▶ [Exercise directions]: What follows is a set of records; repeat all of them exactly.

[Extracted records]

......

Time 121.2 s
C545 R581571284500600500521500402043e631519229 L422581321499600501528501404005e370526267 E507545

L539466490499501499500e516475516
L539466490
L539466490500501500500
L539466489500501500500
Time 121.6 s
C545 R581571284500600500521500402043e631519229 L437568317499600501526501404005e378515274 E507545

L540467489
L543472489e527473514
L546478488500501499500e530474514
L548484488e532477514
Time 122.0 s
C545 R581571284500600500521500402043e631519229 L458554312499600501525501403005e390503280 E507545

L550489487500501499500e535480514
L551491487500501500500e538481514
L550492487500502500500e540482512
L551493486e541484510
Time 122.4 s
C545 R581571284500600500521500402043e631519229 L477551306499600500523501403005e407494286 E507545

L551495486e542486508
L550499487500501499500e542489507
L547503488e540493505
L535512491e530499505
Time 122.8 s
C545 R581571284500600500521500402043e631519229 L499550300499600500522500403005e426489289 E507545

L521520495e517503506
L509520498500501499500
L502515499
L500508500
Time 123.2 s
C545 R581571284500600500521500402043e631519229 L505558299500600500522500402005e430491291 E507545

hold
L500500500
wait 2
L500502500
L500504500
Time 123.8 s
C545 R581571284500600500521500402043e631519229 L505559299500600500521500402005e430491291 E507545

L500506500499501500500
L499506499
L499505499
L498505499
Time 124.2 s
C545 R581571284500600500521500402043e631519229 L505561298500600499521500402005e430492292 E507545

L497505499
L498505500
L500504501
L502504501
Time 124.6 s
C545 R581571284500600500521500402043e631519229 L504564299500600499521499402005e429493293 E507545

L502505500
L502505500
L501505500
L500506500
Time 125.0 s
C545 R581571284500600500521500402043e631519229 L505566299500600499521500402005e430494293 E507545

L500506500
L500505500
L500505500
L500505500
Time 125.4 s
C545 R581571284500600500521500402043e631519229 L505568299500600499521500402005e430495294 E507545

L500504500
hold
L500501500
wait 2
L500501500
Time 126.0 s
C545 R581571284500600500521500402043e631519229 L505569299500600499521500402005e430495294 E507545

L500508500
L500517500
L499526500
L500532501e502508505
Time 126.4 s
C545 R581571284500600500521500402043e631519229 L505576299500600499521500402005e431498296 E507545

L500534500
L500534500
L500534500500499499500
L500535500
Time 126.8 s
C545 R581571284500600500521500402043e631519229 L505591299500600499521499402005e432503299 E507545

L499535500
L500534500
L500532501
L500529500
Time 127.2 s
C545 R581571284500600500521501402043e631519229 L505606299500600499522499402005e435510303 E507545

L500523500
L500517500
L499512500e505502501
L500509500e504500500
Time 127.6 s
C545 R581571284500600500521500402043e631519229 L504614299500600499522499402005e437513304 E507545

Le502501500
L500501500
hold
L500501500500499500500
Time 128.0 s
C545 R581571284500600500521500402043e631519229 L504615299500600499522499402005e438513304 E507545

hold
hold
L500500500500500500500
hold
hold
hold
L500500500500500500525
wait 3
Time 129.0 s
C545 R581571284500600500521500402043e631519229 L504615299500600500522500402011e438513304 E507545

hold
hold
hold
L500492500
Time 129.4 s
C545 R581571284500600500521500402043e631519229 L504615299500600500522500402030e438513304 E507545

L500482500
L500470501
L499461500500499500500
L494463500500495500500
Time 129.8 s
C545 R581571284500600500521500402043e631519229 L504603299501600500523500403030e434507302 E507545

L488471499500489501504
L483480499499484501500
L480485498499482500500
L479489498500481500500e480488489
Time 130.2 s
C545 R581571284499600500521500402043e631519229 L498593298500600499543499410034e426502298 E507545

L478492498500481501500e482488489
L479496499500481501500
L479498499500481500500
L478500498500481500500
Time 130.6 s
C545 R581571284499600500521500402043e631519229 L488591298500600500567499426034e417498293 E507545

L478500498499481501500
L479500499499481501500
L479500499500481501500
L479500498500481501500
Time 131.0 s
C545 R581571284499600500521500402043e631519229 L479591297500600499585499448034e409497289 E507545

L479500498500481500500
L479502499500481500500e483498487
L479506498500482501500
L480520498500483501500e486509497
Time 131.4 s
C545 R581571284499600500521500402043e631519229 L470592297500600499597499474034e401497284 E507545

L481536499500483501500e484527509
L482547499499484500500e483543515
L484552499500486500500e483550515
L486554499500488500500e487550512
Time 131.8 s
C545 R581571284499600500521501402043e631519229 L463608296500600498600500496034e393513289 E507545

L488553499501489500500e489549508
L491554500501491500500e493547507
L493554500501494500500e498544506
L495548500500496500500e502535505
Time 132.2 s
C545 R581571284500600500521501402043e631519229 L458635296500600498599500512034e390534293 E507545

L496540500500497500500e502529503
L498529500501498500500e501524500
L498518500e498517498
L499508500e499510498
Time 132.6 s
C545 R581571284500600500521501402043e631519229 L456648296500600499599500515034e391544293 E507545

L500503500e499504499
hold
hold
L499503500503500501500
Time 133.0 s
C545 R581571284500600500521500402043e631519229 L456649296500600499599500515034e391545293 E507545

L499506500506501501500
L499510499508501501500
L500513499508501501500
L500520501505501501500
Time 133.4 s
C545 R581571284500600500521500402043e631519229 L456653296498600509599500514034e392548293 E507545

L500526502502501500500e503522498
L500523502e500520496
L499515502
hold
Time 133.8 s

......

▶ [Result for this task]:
Time 121.2 s
C545 R581571284500600500521500402043e631519229 L422581321499600501528501404005e370526267 E507545

L539466490499501499500e516475516
L539466490
L539466490500501500500
L539466489500501500500
Time 121.6 s
C545 R581571284500600500521500402043e631519229 L437568317499600501526501404005e378515274 E507545

L540467489
L543472489e527473514
L546478488500501499500e530474514
L548484488e532477514
Time 122.0 s
C545 R581571284500600500521500402043e631519229 L458554312499600501525501403005e390503280 E507545

L550489487500501499500e535480514
L551491487500501500500e538481514
L550492487500502500500e540482512
L551493486e541484510
Time 122.4 s
C545 R581571284500600500521500402043e631519229 L477551306499600500523501403005e407494286 E507545

L551495486e542486508
L550499487500501499500e542489507
L547503488e540493505
L535512491e530499505
Time 122.8 s
C545 R581571284500600500521500402043e631519229 L499550300499600500522500403005e426489289 E507545

L521520495e517503506
L509520498500501499500
L502515499
L500508500
Time 123.2 s
C545 R581571284500600500521500402043e631519229 L505558299500600500522500402005e430491291 E507545

hold
L500500500
wait 2
L500502500
L500504500
Time 123.8 s
C545 R581571284500600500521500402043e631519229 L505559299500600500521500402005e430491291 E507545

L500506500499501500500
L499506499
L499505499
L498505499
Time 124.2 s
C545 R581571284500600500521500402043e631519229 L505561298500600499521500402005e430492292 E507545

L497505499
L498505500
L500504501
L502504501
Time 124.6 s
C545 R581571284500600500521500402043e631519229 L504564299500600499521499402005e429493293 E507545

L502505500
L502505500
L501505500
L500506500
Time 125.0 s
C545 R581571284500600500521500402043e631519229 L505566299500600499521500402005e430494293 E507545

L500506500
L500505500
L500505500
L500505500
Time 125.4 s
C545 R581571284500600500521500402043e631519229 L505568299500600499521500402005e430495294 E507545

L500504500
hold
L500501500
wait 2
L500501500
Time 126.0 s
C545 R581571284500600500521500402043e631519229 L505569299500600499521500402005e430495294 E507545

L500508500
L500517500
L499526500
L500532501e502508505
Time 126.4 s
C545 R581571284500600500521500402043e631519229 L505576299500600499521500402005e431498296 E507545

L500534500
L500534500
L500534500500499499500
L500535500
Time 126.8 s
C545 R581571284500600500521500402043e631519229 L505591299500600499521499402005e432503299 E507545

L499535500
L500534500
L500532501
L500529500
Time 127.2 s
C545 R581571284500600500521501402043e631519229 L505606299500600499522499402005e435510303 E507545

L500523500
L500517500
L499512500e505502501
L500509500e504500500
Time 127.6 s
C545 R581571284500600500521500402043e631519229 L504614299500600499522499402005e437513304 E507545

Le502501500
L500501500
hold
L500501500500499500500
Time 128.0 s
C545 R581571284500600500521500402043e631519229 L504615299500600499522499402005e438513304 E507545

hold
hold
L500500500500500500500
hold
hold
hold
L500500500500500500525
wait 3
Time 129.0 s
C545 R581571284500600500521500402043e631519229 L504615299500600500522500402011e438513304 E507545

hold
hold
hold
L500492500
Time 129.4 s
C545 R581571284500600500521500402043e631519229 L504615299500600500522500402030e438513304 E507545

L500482500
L500470501
L499461500500499500500
L494463500500495500500
Time 129.8 s
C545 R581571284500600500521500402043e631519229 L504603299501600500523500403030e434507302 E507545

L488471499500489501504
L483480499499484501500
L480485498499482500500
L479489498500481500500e480488489
Time 130.2 s
C545 R581571284499600500521500402043e631519229 L498593298500600499543499410034e426502298 E507545

L478492498500481501500e482488489
L479496499500481501500
L479498499500481500500
L478500498500481500500
Time 130.6 s
C545 R581571284499600500521500402043e631519229 L488591298500600500567499426034e417498293 E507545

L478500498499481501500
L479500499499481501500
L479500499500481501500
L479500498500481501500
Time 131.0 s
C545 R581571284499600500521500402043e631519229 L479591297500600499585499448034e409497289 E507545

L479500498500481500500
L479502499500481500500e483498487
L479506498500482501500
L480520498500483501500e486509497
Time 131.4 s
C545 R581571284499600500521500402043e631519229 L470592297500600499597499474034e401497284 E507545

L481536499500483501500e484527509
L482547499499484500500e483543515
L484552499500486500500e483550515
L486554499500488500500e487550512
Time 131.8 s
C545 R581571284499600500521501402043e631519229 L463608296500600498600500496034e393513289 E507545

L488553499501489500500e489549508
L491554500501491500500e493547507
L493554500501494500500e498544506
L495548500500496500500e502535505
Time 132.2 s
C545 R581571284500600500521501402043e631519229 L458635296500600498599500512034e390534293 E507545

L496540500500497500500e502529503
L498529500501498500500e501524500
L498518500e498517498
L499508500e499510498
Time 132.6 s
C545 R581571284500600500521501402043e631519229 L456648296500600499599500515034e391544293 E507545

L500503500e499504499
hold
hold
L499503500503500501500
Time 133.0 s
C545 R581571284500600500521500402043e631519229 L456649296500600499599500515034e391545293 E507545

L499506500506501501500
L499510499508501501500
L500513499508501501500
L500520501505501501500
Time 133.4 s
C545 R581571284500600500521500402043e631519229 L456653296498600509599500514034e392548293 E507545

L500526502502501500500e503522498
L500523502e500520496
L499515502
hold
Time 133.8 s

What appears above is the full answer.